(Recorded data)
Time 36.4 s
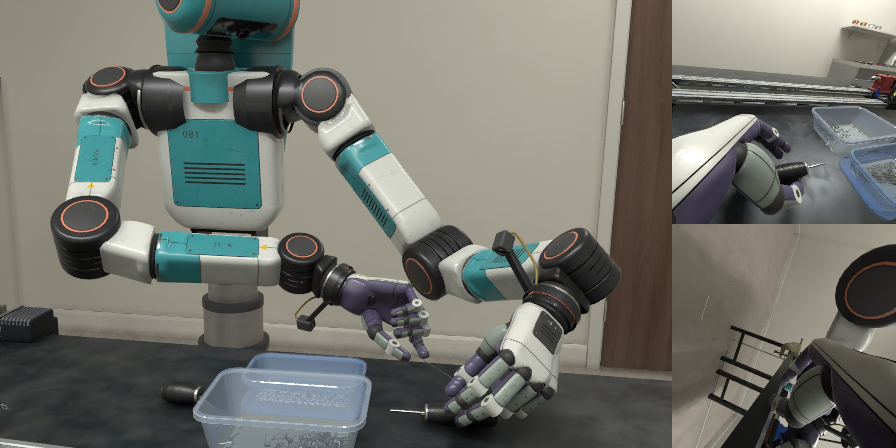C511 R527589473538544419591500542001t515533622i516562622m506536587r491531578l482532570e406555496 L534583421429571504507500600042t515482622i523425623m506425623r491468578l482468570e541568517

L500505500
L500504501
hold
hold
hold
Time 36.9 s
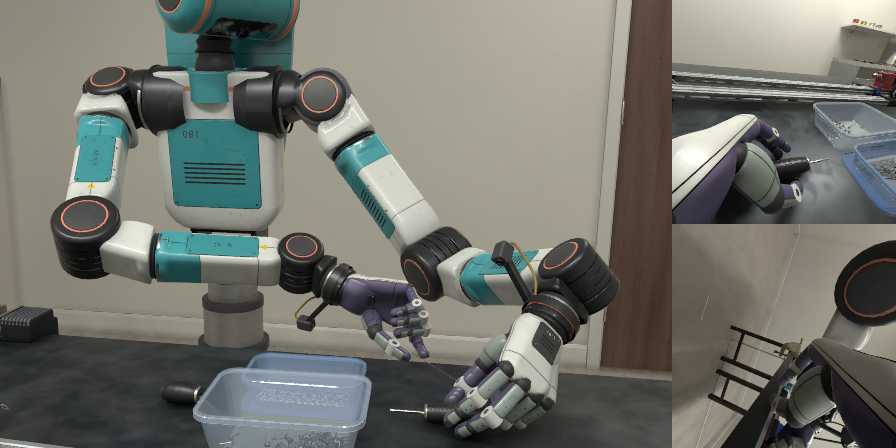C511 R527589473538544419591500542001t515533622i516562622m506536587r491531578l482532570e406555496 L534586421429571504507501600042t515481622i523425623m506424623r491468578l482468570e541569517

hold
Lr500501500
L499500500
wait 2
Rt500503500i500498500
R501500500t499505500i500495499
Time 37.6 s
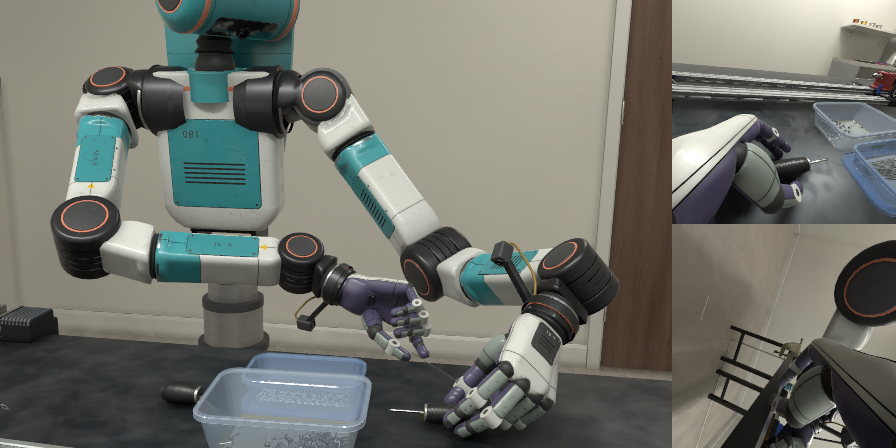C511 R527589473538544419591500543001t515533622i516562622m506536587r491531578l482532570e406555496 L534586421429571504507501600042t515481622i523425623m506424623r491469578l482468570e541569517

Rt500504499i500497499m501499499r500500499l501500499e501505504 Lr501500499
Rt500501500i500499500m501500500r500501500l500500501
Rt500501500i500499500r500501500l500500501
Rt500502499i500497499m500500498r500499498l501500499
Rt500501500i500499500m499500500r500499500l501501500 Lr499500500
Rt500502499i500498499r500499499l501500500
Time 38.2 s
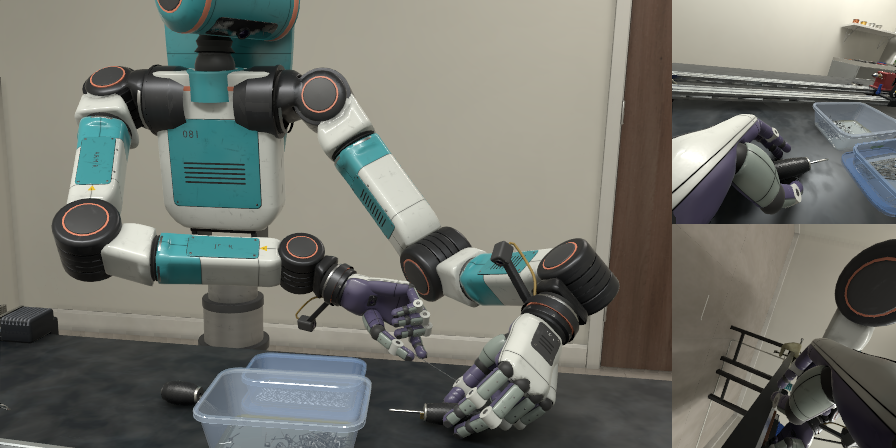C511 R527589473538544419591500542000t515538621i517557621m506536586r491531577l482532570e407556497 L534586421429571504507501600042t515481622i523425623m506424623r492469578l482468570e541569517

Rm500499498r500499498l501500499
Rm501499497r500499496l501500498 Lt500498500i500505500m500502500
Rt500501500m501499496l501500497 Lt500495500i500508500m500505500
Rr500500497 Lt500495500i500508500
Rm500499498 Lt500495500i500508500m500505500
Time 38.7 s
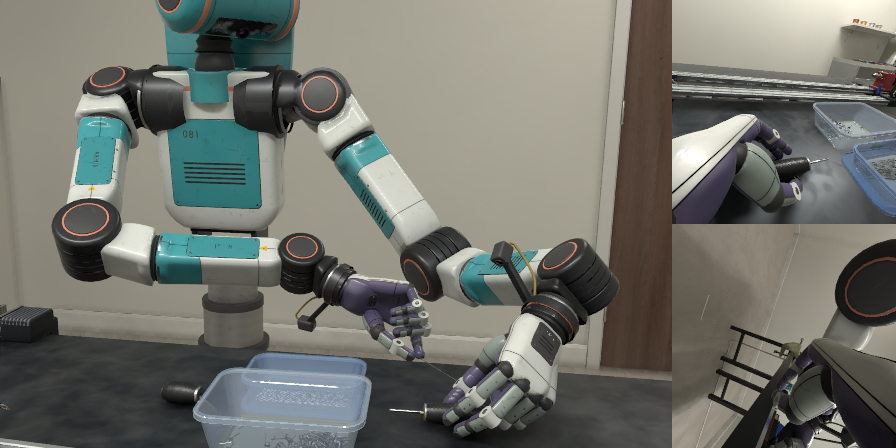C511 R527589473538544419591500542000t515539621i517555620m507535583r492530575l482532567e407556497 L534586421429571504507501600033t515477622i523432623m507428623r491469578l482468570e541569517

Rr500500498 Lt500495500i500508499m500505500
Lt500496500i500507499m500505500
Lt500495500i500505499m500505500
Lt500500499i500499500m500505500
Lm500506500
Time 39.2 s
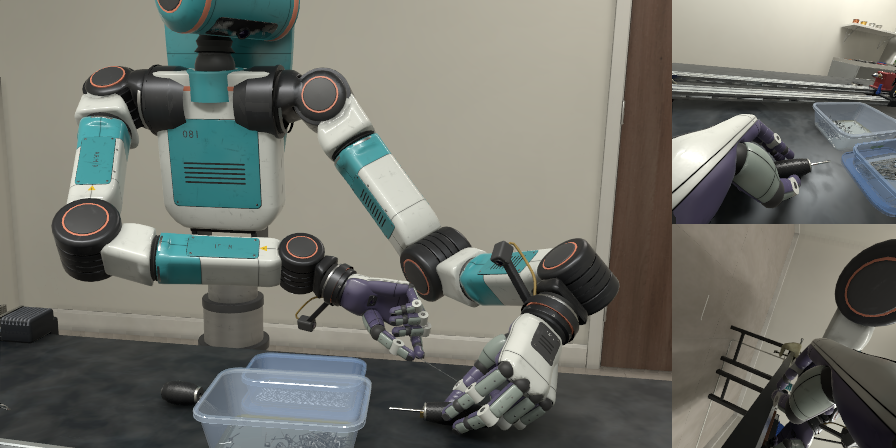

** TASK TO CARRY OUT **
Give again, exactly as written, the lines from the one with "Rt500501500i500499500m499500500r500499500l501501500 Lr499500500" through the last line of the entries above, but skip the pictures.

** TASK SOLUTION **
Rt500501500i500499500m499500500r500499500l501501500 Lr499500500
Rt500502499i500498499r500499499l501500500
Time 38.2 s
C511 R527589473538544419591500542000t515538621i517557621m506536586r491531577l482532570e407556497 L534586421429571504507501600042t515481622i523425623m506424623r492469578l482468570e541569517

Rm500499498r500499498l501500499
Rm501499497r500499496l501500498 Lt500498500i500505500m500502500
Rt500501500m501499496l501500497 Lt500495500i500508500m500505500
Rr500500497 Lt500495500i500508500
Rm500499498 Lt500495500i500508500m500505500
Time 38.7 s
C511 R527589473538544419591500542000t515539621i517555620m507535583r492530575l482532567e407556497 L534586421429571504507501600033t515477622i523432623m507428623r491469578l482468570e541569517

Rr500500498 Lt500495500i500508499m500505500
Lt500496500i500507499m500505500
Lt500495500i500505499m500505500
Lt500500499i500499500m500505500
Lm500506500
Time 39.2 s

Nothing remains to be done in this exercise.